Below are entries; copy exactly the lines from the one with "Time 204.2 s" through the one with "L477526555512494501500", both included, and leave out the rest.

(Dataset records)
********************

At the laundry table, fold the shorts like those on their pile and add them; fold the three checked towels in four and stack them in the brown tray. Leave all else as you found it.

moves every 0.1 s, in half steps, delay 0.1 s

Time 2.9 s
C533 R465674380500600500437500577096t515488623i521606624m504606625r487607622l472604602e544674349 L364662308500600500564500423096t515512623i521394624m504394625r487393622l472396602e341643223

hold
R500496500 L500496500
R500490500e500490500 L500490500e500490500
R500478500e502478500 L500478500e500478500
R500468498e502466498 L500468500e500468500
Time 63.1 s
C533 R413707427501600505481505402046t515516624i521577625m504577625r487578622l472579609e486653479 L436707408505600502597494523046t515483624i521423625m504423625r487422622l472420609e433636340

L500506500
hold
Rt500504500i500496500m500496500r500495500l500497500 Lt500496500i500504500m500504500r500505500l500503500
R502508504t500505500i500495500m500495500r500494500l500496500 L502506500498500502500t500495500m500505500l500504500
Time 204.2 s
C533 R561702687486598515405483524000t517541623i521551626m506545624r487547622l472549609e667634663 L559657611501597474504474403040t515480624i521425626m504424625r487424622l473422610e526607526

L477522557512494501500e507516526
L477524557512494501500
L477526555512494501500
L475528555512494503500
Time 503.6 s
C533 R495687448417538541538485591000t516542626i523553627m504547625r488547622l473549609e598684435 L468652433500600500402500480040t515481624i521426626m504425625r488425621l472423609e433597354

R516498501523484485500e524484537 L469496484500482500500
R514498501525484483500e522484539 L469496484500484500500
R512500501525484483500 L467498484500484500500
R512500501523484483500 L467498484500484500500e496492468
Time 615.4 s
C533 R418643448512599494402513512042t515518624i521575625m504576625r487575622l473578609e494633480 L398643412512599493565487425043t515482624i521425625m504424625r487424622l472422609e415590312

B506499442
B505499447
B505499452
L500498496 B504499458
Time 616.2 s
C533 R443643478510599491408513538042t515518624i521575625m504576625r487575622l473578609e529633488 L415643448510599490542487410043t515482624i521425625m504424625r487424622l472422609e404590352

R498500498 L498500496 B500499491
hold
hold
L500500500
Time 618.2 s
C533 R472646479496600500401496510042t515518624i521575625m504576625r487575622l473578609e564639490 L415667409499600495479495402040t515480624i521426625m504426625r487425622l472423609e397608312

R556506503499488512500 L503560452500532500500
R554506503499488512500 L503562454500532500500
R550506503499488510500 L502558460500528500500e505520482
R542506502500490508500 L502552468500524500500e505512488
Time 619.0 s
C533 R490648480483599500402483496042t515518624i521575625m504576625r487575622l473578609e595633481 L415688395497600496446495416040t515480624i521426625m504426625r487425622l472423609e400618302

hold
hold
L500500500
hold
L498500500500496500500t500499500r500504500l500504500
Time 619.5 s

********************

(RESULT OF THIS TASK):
Time 204.2 s
C533 R561702687486598515405483524000t517541623i521551626m506545624r487547622l472549609e667634663 L559657611501597474504474403040t515480624i521425626m504424625r487424622l473422610e526607526

L477522557512494501500e507516526
L477524557512494501500
L477526555512494501500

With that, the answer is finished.